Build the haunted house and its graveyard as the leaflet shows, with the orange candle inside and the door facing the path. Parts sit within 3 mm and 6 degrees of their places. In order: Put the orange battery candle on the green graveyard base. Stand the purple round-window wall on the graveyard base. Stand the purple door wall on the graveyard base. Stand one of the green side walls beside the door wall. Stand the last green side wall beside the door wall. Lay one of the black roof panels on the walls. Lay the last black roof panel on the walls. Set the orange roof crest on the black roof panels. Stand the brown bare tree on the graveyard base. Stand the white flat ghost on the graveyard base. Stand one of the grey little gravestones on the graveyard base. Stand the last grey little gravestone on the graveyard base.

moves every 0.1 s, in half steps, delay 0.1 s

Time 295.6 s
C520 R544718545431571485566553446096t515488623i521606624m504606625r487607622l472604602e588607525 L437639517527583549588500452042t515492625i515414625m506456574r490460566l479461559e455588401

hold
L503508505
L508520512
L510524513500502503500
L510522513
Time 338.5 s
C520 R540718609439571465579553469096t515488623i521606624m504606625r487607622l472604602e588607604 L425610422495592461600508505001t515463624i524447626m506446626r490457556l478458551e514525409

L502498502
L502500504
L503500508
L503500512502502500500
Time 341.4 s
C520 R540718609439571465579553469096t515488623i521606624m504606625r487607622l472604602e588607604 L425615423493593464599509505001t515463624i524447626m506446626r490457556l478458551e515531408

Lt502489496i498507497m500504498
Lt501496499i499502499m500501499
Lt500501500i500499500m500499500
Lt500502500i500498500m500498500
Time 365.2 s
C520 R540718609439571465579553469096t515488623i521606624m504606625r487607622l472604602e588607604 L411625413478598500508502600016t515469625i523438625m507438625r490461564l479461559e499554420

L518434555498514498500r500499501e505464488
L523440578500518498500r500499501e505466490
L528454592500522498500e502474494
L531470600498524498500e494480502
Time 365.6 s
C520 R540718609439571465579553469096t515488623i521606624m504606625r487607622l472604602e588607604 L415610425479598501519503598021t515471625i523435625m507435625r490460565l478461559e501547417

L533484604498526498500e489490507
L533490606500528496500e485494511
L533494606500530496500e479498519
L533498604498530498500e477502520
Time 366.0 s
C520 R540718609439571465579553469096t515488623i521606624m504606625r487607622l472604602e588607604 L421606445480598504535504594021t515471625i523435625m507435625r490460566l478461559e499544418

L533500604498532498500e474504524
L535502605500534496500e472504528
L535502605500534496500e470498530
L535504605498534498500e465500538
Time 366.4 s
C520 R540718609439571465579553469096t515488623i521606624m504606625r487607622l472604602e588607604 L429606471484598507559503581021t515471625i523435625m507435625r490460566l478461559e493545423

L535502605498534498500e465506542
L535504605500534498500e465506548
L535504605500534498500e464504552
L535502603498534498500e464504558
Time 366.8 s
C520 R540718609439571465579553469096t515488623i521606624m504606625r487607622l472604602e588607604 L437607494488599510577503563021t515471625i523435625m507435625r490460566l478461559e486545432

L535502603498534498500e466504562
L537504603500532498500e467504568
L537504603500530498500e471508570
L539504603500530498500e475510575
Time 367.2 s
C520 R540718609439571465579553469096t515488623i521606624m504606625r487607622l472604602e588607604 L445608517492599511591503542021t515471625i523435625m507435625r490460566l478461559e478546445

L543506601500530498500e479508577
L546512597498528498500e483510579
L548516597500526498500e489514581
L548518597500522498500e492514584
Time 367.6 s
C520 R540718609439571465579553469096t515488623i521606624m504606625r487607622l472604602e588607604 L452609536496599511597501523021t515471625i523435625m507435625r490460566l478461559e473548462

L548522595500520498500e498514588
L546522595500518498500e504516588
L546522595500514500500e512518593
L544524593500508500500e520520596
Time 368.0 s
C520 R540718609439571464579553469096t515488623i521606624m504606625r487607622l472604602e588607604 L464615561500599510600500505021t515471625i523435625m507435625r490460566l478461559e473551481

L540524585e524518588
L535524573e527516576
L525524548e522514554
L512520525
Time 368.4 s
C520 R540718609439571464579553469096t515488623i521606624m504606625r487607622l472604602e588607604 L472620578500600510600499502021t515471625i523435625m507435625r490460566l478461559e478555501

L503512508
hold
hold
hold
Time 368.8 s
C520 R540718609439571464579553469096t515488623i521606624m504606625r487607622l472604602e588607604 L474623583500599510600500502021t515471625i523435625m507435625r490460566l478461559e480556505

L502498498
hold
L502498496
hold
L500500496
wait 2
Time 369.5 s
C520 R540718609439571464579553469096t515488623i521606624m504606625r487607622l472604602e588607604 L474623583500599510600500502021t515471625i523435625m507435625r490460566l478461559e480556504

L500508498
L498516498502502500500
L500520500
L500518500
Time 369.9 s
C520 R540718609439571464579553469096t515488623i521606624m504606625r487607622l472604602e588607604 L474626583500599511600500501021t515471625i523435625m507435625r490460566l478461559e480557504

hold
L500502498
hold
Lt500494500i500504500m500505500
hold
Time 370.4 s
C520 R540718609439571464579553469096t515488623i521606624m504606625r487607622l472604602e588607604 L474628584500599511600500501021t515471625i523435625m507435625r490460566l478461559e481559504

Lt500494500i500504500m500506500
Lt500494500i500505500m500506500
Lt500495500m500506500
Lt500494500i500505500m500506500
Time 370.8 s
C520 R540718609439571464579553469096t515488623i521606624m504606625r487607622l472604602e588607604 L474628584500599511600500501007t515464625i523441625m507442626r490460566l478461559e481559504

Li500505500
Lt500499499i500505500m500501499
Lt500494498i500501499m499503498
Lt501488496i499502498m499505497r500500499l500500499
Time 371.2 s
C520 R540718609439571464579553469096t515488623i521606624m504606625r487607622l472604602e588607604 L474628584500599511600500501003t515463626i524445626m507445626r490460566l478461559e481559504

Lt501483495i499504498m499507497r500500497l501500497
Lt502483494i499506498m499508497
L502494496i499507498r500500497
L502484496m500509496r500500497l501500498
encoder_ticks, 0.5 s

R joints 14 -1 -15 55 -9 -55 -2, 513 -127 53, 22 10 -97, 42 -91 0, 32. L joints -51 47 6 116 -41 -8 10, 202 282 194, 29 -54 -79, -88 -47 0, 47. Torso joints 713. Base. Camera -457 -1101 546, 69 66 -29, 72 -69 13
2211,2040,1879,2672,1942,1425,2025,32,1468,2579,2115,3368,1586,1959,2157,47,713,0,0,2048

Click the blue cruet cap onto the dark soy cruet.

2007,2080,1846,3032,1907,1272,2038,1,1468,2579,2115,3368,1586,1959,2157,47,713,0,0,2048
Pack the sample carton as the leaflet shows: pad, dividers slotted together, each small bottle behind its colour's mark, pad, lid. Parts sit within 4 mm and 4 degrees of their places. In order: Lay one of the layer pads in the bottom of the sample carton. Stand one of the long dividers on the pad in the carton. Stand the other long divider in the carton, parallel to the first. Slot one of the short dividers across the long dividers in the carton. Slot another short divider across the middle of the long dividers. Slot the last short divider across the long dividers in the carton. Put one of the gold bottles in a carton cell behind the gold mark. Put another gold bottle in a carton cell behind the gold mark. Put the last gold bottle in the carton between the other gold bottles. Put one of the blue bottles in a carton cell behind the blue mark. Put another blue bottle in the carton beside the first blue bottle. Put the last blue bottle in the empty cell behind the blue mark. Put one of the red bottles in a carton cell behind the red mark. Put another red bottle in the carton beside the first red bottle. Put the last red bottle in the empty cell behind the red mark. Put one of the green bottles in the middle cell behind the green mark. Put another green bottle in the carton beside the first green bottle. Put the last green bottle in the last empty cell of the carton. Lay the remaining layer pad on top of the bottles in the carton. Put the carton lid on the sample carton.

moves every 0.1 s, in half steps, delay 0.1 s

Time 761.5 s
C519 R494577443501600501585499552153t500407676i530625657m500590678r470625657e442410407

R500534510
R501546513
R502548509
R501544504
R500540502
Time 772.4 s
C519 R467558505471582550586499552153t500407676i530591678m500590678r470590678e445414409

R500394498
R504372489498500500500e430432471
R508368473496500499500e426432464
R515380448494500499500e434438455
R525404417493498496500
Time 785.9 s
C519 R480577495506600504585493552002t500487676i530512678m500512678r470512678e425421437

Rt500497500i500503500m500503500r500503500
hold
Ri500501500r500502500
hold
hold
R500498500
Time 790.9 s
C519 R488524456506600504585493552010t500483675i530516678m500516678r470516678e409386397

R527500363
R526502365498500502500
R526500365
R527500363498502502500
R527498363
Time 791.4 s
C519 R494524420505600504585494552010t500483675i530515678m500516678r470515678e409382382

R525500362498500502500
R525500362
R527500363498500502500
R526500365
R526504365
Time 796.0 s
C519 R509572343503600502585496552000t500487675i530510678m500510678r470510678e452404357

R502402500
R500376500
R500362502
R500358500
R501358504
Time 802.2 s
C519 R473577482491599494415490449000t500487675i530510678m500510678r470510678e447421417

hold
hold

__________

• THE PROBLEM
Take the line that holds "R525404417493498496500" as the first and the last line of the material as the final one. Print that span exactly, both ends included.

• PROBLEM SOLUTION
R525404417493498496500
Time 785.9 s
C519 R480577495506600504585493552002t500487676i530512678m500512678r470512678e425421437

Rt500497500i500503500m500503500r500503500
hold
Ri500501500r500502500
hold
hold
R500498500
Time 790.9 s
C519 R488524456506600504585493552010t500483675i530516678m500516678r470516678e409386397

R527500363
R526502365498500502500
R526500365
R527500363498502502500
R527498363
Time 791.4 s
C519 R494524420505600504585494552010t500483675i530515678m500516678r470515678e409382382

R525500362498500502500
R525500362
R527500363498500502500
R526500365
R526504365
Time 796.0 s
C519 R509572343503600502585496552000t500487675i530510678m500510678r470510678e452404357

R502402500
R500376500
R500362502
R500358500
R501358504
Time 802.2 s
C519 R473577482491599494415490449000t500487675i530510678m500510678r470510678e447421417

hold
hold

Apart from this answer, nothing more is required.